I think the pandemic is shining a light on how different some states are from others, and I think the differences are growing. I feel like we are reverting to pre-civil war state governments. I think people are going to start shifting where they live according to political beliefs instead of job opportunities.

I don't think I will ever feel safe living in anything that feels bottle-necked again, especially a high-rise building.

I have some very democratic beliefs, but I don't want to be in a democratic state right now, and I have felt that way even before the pandemic. I think a lot of people with democratic beliefs suddenly change their behavior when tested, and I don't like being present while they figure all that out. People got tested and it wasn't pretty how they chose to behave. Too often, their behavior was worse than the worst of what they professed to be so against.

I have limited resources to choose to where I live. I did react to the immediate situation, and think that was smart. I had an opportunity to flee to a "covid-bunker" as my relative has named my apartment, and we both know that this is unlikely to be where I stay. He was the only person willing to help me, and I was really in trouble. I am SOOOO grateful to be where I am right now. This is working so far. But the world keeps changing, and I expect politics to become increasingly critical to where people live. 
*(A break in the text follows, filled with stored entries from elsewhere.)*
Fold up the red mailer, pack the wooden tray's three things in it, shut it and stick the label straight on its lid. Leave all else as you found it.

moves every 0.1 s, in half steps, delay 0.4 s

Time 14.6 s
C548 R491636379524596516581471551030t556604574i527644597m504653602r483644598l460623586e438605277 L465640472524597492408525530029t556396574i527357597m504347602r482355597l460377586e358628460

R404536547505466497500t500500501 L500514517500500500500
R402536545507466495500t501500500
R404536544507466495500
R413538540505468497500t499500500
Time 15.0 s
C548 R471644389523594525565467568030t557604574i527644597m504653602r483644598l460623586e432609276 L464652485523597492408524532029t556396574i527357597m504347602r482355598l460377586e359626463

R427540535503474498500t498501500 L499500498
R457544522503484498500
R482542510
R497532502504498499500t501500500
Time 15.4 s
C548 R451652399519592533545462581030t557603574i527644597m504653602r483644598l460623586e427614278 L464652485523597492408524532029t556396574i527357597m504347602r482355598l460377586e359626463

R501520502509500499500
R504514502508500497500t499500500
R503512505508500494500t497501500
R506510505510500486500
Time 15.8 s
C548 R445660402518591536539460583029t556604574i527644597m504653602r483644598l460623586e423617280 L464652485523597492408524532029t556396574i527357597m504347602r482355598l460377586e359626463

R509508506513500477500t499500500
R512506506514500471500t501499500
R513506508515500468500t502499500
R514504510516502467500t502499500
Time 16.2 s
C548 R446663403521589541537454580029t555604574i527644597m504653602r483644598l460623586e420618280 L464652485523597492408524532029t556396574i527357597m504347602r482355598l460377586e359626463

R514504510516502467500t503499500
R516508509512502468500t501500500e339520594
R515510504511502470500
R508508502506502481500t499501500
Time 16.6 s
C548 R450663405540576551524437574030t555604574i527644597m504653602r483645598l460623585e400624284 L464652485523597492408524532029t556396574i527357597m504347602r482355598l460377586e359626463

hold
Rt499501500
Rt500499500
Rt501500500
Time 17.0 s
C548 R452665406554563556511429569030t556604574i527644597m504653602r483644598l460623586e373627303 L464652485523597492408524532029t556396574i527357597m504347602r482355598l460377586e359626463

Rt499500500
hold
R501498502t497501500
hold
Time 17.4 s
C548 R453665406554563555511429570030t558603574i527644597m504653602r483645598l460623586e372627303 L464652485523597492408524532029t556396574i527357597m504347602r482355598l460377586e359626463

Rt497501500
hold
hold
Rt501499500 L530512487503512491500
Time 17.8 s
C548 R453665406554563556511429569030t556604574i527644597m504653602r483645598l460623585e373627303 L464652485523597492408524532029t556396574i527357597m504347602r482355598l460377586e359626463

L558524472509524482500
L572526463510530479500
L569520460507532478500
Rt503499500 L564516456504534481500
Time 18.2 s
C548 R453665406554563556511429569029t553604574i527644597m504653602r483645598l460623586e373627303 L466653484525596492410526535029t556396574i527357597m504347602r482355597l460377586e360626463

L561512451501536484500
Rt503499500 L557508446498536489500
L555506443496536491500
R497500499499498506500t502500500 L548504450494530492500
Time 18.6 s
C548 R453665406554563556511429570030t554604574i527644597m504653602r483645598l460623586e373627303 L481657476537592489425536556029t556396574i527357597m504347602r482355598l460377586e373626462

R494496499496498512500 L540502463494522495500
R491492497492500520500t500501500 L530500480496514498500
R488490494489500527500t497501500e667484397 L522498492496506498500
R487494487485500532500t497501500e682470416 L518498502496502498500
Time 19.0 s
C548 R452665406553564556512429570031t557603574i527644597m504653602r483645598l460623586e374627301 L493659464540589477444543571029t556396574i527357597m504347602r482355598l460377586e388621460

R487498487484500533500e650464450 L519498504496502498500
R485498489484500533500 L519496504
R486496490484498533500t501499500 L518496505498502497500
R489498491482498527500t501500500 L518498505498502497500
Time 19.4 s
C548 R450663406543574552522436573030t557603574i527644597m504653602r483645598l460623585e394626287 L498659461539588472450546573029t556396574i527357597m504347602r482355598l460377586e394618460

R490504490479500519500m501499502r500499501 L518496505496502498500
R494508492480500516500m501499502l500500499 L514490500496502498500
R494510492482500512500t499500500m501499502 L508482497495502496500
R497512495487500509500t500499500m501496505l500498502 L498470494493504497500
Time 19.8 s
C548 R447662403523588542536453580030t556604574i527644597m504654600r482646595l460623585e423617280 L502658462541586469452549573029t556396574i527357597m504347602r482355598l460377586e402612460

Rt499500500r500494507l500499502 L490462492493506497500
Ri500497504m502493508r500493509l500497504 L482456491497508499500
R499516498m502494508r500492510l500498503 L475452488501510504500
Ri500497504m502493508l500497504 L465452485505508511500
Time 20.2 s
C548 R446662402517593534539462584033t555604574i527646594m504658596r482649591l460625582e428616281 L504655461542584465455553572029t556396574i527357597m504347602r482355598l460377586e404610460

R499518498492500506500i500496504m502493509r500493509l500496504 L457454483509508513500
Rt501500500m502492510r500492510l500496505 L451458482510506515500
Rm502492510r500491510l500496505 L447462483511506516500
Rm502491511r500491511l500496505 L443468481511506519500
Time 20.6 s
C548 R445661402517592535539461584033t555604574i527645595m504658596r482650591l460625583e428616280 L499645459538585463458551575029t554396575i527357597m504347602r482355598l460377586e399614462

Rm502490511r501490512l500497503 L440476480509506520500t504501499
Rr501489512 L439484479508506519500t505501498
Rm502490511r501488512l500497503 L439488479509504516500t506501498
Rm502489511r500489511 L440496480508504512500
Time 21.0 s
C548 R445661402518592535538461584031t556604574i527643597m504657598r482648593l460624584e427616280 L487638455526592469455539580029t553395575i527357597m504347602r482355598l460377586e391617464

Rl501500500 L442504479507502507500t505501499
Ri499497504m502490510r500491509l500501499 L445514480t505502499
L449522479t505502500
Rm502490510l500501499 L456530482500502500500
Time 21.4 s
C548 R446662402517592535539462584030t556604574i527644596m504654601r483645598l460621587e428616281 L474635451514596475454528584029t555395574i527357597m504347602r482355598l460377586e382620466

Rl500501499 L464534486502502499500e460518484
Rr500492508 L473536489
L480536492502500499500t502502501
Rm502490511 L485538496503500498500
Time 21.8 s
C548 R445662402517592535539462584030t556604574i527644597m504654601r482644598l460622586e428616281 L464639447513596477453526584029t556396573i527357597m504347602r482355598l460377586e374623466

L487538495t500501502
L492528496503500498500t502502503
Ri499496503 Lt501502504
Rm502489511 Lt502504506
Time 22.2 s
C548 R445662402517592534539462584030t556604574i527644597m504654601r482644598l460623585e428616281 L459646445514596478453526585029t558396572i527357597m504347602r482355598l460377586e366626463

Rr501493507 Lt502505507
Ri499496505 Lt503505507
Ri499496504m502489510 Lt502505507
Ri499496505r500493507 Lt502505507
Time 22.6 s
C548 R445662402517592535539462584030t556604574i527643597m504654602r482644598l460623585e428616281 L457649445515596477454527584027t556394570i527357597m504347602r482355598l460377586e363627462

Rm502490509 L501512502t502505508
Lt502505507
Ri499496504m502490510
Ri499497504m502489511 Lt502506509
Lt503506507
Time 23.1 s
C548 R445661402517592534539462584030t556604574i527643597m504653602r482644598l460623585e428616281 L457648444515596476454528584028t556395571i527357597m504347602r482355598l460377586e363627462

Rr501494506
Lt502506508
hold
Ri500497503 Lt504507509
If people are going to reach the true bottom of what they will do when pushed, at least conservative is ... I am not prepared to get into political discussions. Not even a little. So I need to just be quiet. And if things go as I think they will go, I need to move where I think best for me to be, and be even more quiet. I need to lay low and keep my mouth shut for awhile. This is not my time. Whatever I am on this earth to accomplish. I just need to live and to wait for it. 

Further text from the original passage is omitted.